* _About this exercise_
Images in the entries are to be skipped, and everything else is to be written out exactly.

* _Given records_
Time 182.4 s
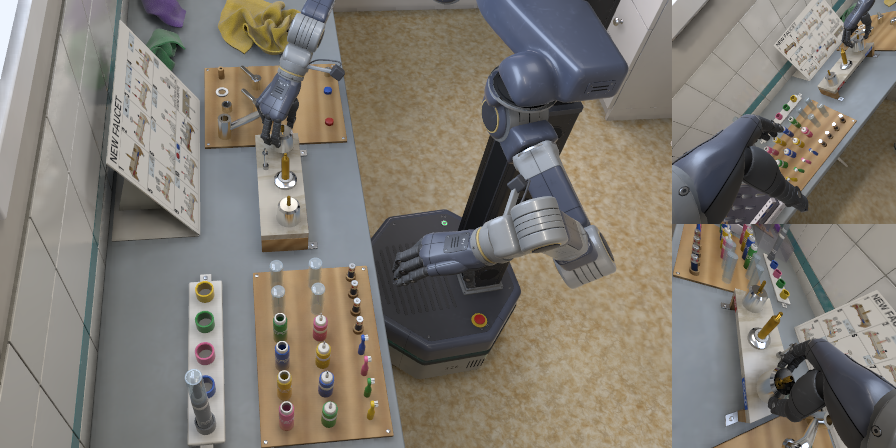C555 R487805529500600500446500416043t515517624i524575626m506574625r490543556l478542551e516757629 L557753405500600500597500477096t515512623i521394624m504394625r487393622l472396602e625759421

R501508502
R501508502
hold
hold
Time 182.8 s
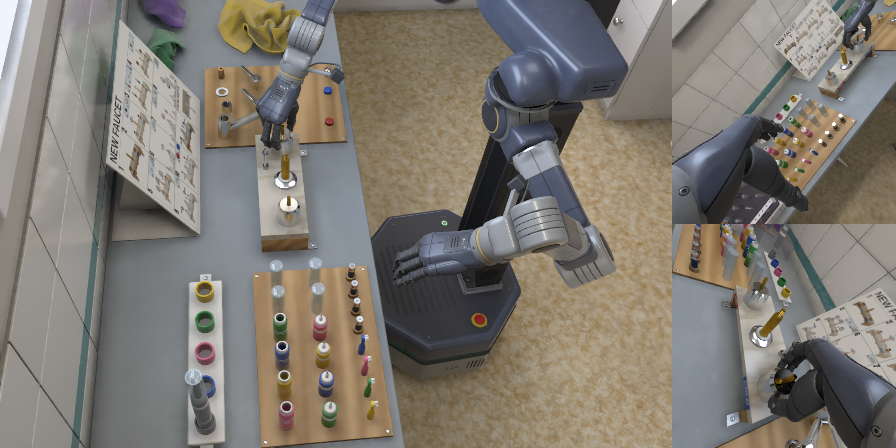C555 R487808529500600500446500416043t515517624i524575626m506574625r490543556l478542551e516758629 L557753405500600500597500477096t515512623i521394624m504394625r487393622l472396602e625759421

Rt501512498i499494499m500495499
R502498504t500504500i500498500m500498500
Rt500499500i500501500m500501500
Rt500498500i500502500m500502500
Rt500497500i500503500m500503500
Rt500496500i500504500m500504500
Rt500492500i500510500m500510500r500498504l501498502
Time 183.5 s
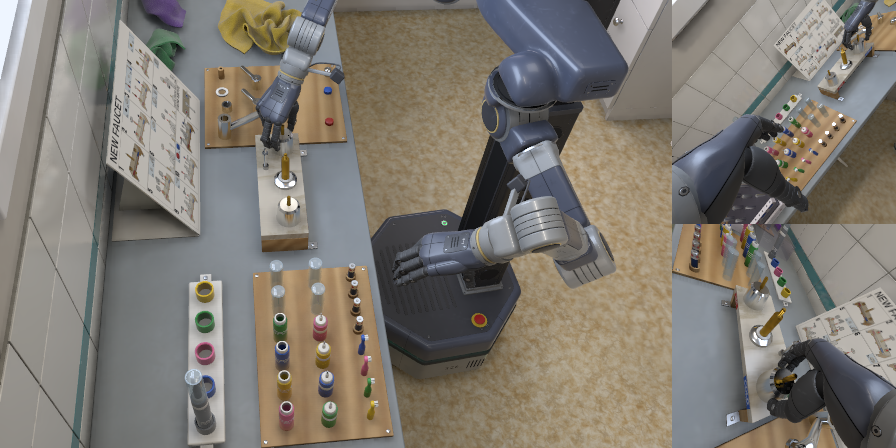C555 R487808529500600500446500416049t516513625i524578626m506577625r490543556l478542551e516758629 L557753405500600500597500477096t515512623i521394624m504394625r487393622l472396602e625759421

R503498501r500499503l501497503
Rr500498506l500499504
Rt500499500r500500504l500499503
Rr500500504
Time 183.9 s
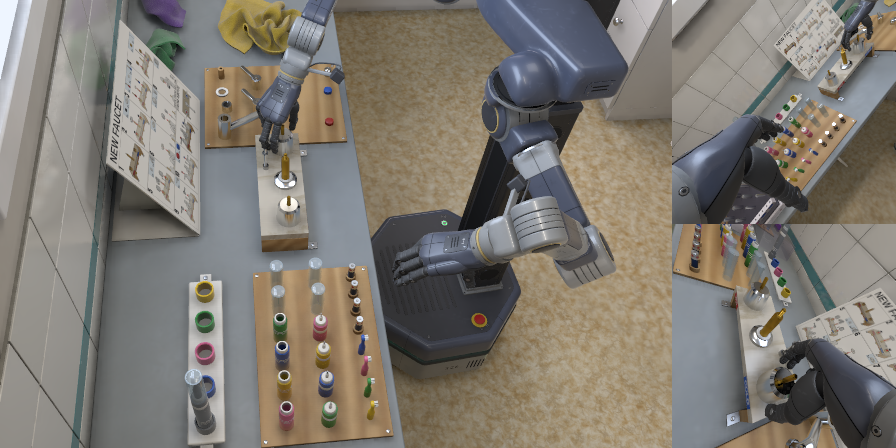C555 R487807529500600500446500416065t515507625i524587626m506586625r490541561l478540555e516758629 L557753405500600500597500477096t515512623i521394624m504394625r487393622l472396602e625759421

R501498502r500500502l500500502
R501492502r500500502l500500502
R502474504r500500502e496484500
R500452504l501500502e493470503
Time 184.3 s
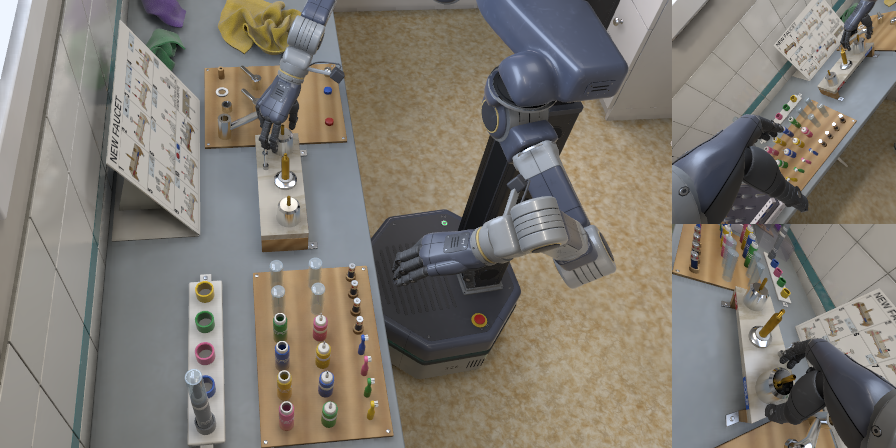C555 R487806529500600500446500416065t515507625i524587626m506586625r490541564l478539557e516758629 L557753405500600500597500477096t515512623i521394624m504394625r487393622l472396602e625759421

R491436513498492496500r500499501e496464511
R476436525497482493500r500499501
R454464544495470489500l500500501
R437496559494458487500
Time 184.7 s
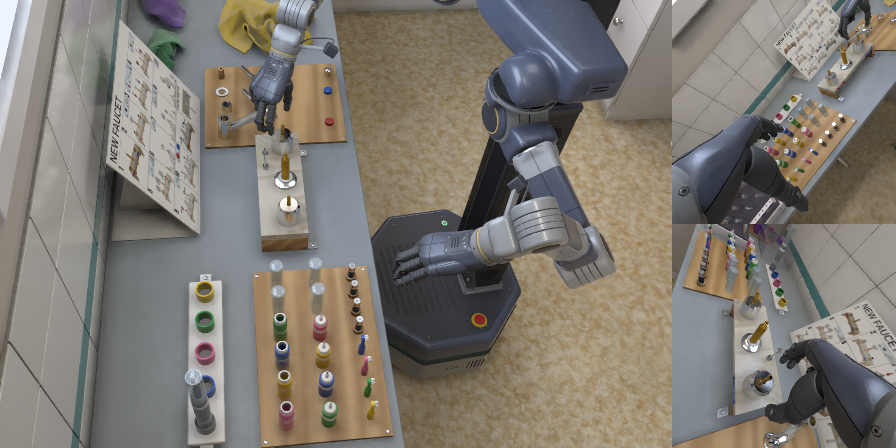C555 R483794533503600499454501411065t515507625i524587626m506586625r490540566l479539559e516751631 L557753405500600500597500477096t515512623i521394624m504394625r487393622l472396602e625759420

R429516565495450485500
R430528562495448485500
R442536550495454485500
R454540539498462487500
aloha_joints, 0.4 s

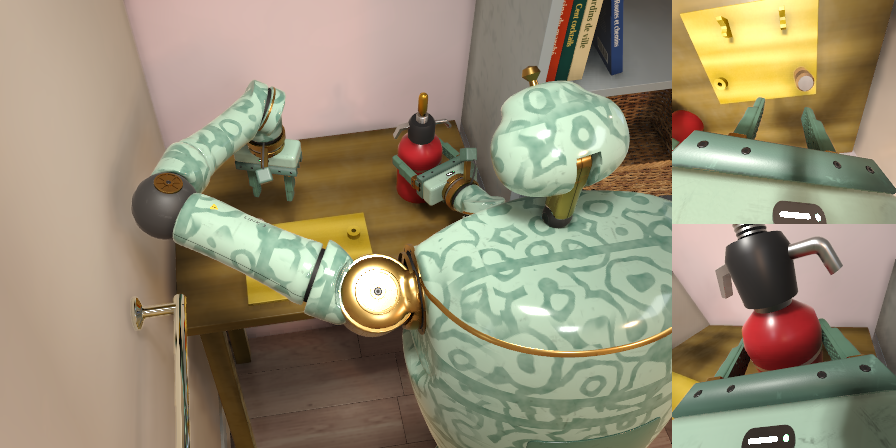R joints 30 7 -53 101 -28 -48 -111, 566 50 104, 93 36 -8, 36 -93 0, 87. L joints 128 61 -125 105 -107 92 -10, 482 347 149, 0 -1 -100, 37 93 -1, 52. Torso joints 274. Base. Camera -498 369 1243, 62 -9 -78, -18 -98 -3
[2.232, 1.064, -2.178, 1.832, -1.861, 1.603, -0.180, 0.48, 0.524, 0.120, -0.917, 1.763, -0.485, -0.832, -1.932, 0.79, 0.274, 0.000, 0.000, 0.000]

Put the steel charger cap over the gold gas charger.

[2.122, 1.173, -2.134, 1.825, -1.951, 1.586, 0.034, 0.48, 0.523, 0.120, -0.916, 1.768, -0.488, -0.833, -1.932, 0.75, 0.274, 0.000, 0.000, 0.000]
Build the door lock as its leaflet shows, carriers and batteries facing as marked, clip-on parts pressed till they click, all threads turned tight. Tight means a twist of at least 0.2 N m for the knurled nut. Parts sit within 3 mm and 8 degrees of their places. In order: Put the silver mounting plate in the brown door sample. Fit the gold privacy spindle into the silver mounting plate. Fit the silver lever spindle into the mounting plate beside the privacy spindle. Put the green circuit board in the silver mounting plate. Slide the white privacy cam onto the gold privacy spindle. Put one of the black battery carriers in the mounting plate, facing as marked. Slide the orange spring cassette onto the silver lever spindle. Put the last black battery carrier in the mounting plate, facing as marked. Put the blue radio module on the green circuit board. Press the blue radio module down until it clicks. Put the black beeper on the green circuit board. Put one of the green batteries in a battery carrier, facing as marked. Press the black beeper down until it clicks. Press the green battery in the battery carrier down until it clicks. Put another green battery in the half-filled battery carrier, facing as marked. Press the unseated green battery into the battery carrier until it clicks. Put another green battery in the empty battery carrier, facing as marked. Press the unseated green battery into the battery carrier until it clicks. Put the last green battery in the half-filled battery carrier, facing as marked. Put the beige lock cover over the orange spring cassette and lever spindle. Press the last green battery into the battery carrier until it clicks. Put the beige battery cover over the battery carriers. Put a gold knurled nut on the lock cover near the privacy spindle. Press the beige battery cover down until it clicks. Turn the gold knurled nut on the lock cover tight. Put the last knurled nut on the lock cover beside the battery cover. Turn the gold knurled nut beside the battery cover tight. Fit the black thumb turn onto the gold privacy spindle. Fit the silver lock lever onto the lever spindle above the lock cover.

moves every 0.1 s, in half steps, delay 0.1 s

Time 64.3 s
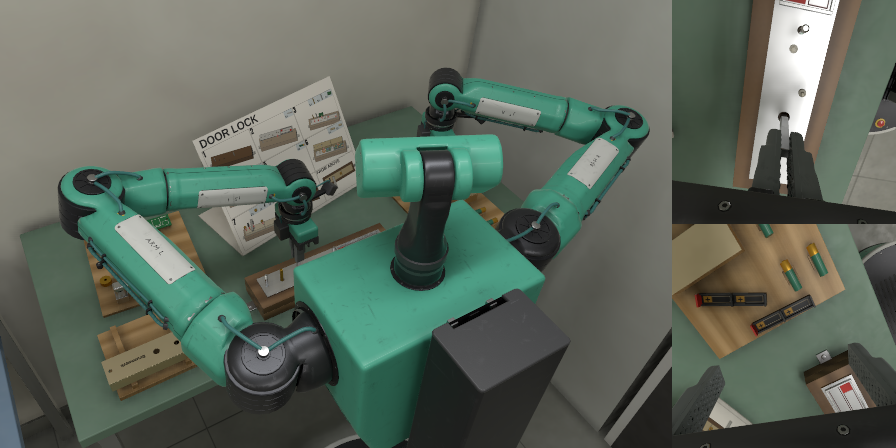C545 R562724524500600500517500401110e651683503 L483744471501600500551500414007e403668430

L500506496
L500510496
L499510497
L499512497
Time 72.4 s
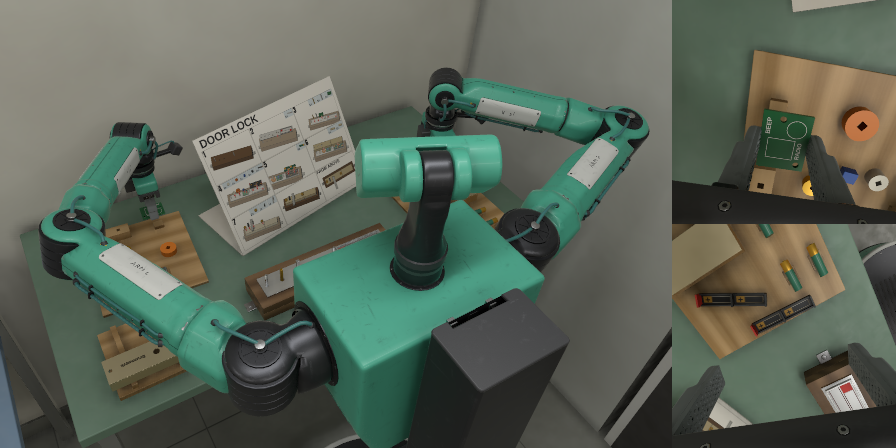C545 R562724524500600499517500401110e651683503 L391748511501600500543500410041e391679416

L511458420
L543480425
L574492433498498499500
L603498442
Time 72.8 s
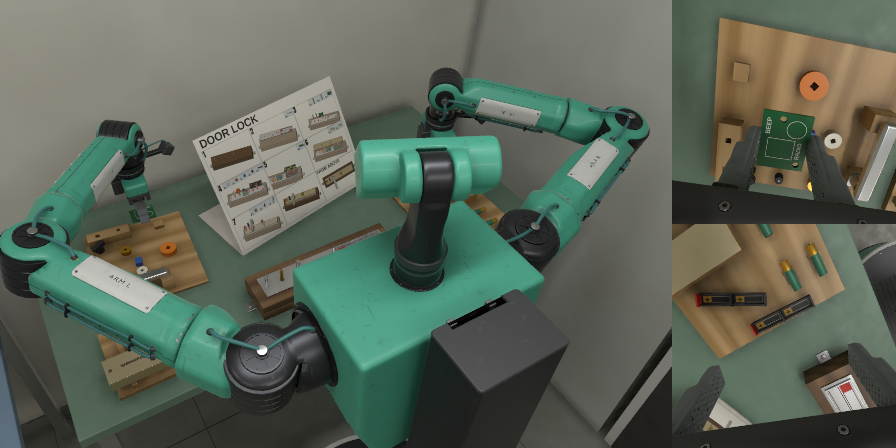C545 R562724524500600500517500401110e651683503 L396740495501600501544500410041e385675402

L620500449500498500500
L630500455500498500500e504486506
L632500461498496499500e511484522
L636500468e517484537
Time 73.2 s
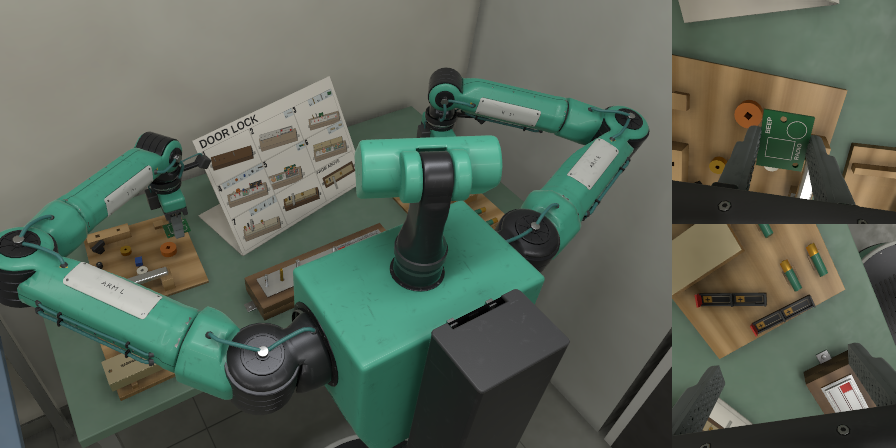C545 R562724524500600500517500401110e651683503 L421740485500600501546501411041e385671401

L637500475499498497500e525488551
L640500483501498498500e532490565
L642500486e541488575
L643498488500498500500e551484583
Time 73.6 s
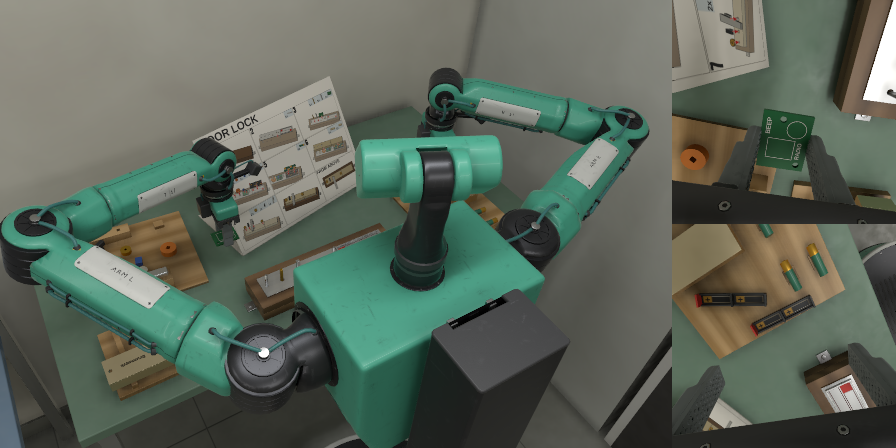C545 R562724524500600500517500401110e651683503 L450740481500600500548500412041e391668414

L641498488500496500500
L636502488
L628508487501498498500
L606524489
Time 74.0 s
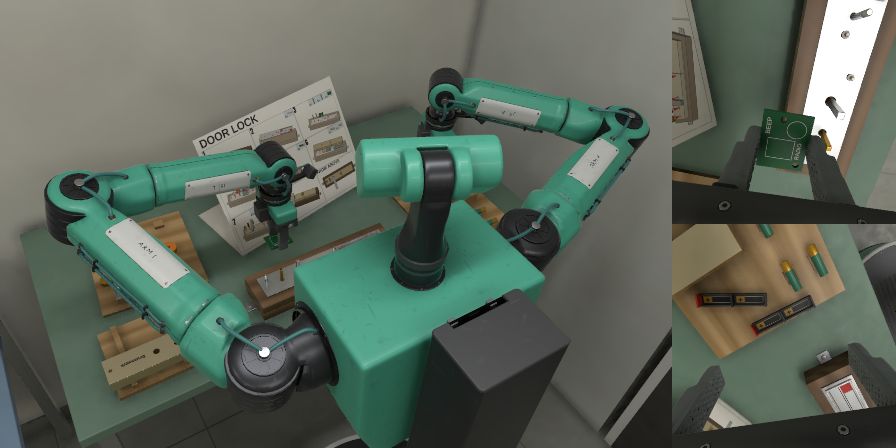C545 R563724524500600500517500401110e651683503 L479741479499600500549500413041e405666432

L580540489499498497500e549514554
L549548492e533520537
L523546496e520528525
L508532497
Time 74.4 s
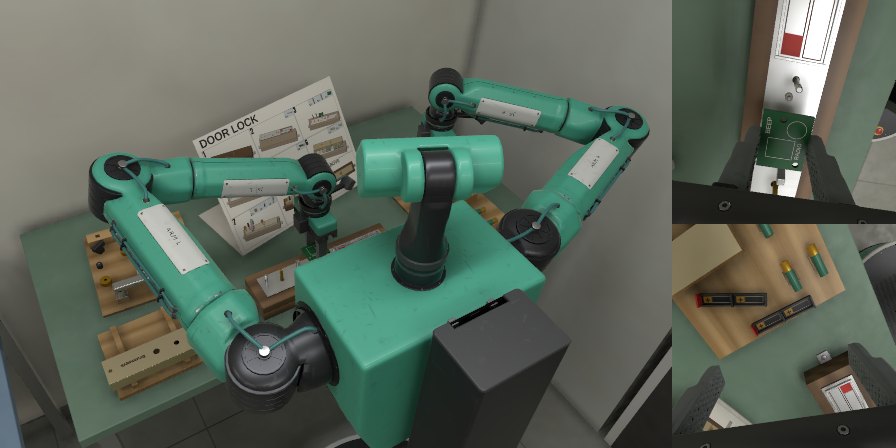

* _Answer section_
Time 182.4 s
C555 R487805529500600500446500416043t515517624i524575626m506574625r490543556l478542551e516757629 L557753405500600500597500477096t515512623i521394624m504394625r487393622l472396602e625759421

R501508502
R501508502
hold
hold
Time 182.8 s
C555 R487808529500600500446500416043t515517624i524575626m506574625r490543556l478542551e516758629 L557753405500600500597500477096t515512623i521394624m504394625r487393622l472396602e625759421

Rt501512498i499494499m500495499
R502498504t500504500i500498500m500498500
Rt500499500i500501500m500501500
Rt500498500i500502500m500502500
Rt500497500i500503500m500503500
Rt500496500i500504500m500504500
Rt500492500i500510500m500510500r500498504l501498502
Time 183.5 s
C555 R487808529500600500446500416049t516513625i524578626m506577625r490543556l478542551e516758629 L557753405500600500597500477096t515512623i521394624m504394625r487393622l472396602e625759421

R503498501r500499503l501497503
Rr500498506l500499504
Rt500499500r500500504l500499503
Rr500500504
Time 183.9 s
C555 R487807529500600500446500416065t515507625i524587626m506586625r490541561l478540555e516758629 L557753405500600500597500477096t515512623i521394624m504394625r487393622l472396602e625759421

R501498502r500500502l500500502
R501492502r500500502l500500502
R502474504r500500502e496484500
R500452504l501500502e493470503
Time 184.3 s
C555 R487806529500600500446500416065t515507625i524587626m506586625r490541564l478539557e516758629 L557753405500600500597500477096t515512623i521394624m504394625r487393622l472396602e625759421

R491436513498492496500r500499501e496464511
R476436525497482493500r500499501
R454464544495470489500l500500501
R437496559494458487500
Time 184.7 s
C555 R483794533503600499454501411065t515507625i524587626m506586625r490540566l479539559e516751631 L557753405500600500597500477096t515512623i521394624m504394625r487393622l472396602e625759420

R429516565495450485500
R430528562495448485500
R442536550495454485500
R454540539498462487500
aloha_joints, 0.4 s

R joints 30 7 -53 101 -28 -48 -111, 566 50 104, 93 36 -8, 36 -93 0, 87. L joints 128 61 -125 105 -107 92 -10, 482 347 149, 0 -1 -100, 37 93 -1, 52. Torso joints 274. Base. Camera -498 369 1243, 62 -9 -78, -18 -98 -3
[2.232, 1.064, -2.178, 1.832, -1.861, 1.603, -0.180, 0.48, 0.524, 0.120, -0.917, 1.763, -0.485, -0.832, -1.932, 0.79, 0.274, 0.000, 0.000, 0.000]

Put the steel charger cap over the gold gas charger.

[2.122, 1.173, -2.134, 1.825, -1.951, 1.586, 0.034, 0.48, 0.523, 0.120, -0.916, 1.768, -0.488, -0.833, -1.932, 0.75, 0.274, 0.000, 0.000, 0.000]
Build the door lock as its leaflet shows, carriers and batteries facing as marked, clip-on parts pressed till they click, all threads turned tight. Tight means a twist of at least 0.2 N m for the knurled nut. Parts sit within 3 mm and 8 degrees of their places. In order: Put the silver mounting plate in the brown door sample. Fit the gold privacy spindle into the silver mounting plate. Fit the silver lever spindle into the mounting plate beside the privacy spindle. Put the green circuit board in the silver mounting plate. Slide the white privacy cam onto the gold privacy spindle. Put one of the black battery carriers in the mounting plate, facing as marked. Slide the orange spring cassette onto the silver lever spindle. Put the last black battery carrier in the mounting plate, facing as marked. Put the blue radio module on the green circuit board. Press the blue radio module down until it clicks. Put the black beeper on the green circuit board. Put one of the green batteries in a battery carrier, facing as marked. Press the black beeper down until it clicks. Press the green battery in the battery carrier down until it clicks. Put another green battery in the half-filled battery carrier, facing as marked. Press the unseated green battery into the battery carrier until it clicks. Put another green battery in the empty battery carrier, facing as marked. Press the unseated green battery into the battery carrier until it clicks. Put the last green battery in the half-filled battery carrier, facing as marked. Put the beige lock cover over the orange spring cassette and lever spindle. Press the last green battery into the battery carrier until it clicks. Put the beige battery cover over the battery carriers. Put a gold knurled nut on the lock cover near the privacy spindle. Press the beige battery cover down until it clicks. Turn the gold knurled nut on the lock cover tight. Put the last knurled nut on the lock cover beside the battery cover. Turn the gold knurled nut beside the battery cover tight. Fit the black thumb turn onto the gold privacy spindle. Fit the silver lock lever onto the lever spindle above the lock cover.

moves every 0.1 s, in half steps, delay 0.1 s

Time 64.3 s
C545 R562724524500600500517500401110e651683503 L483744471501600500551500414007e403668430

L500506496
L500510496
L499510497
L499512497
Time 72.4 s
C545 R562724524500600499517500401110e651683503 L391748511501600500543500410041e391679416

L511458420
L543480425
L574492433498498499500
L603498442
Time 72.8 s
C545 R562724524500600500517500401110e651683503 L396740495501600501544500410041e385675402

L620500449500498500500
L630500455500498500500e504486506
L632500461498496499500e511484522
L636500468e517484537
Time 73.2 s
C545 R562724524500600500517500401110e651683503 L421740485500600501546501411041e385671401

L637500475499498497500e525488551
L640500483501498498500e532490565
L642500486e541488575
L643498488500498500500e551484583
Time 73.6 s
C545 R562724524500600500517500401110e651683503 L450740481500600500548500412041e391668414

L641498488500496500500
L636502488
L628508487501498498500
L606524489
Time 74.0 s
C545 R563724524500600500517500401110e651683503 L479741479499600500549500413041e405666432

L580540489499498497500e549514554
L549548492e533520537
L523546496e520528525
L508532497
Time 74.4 s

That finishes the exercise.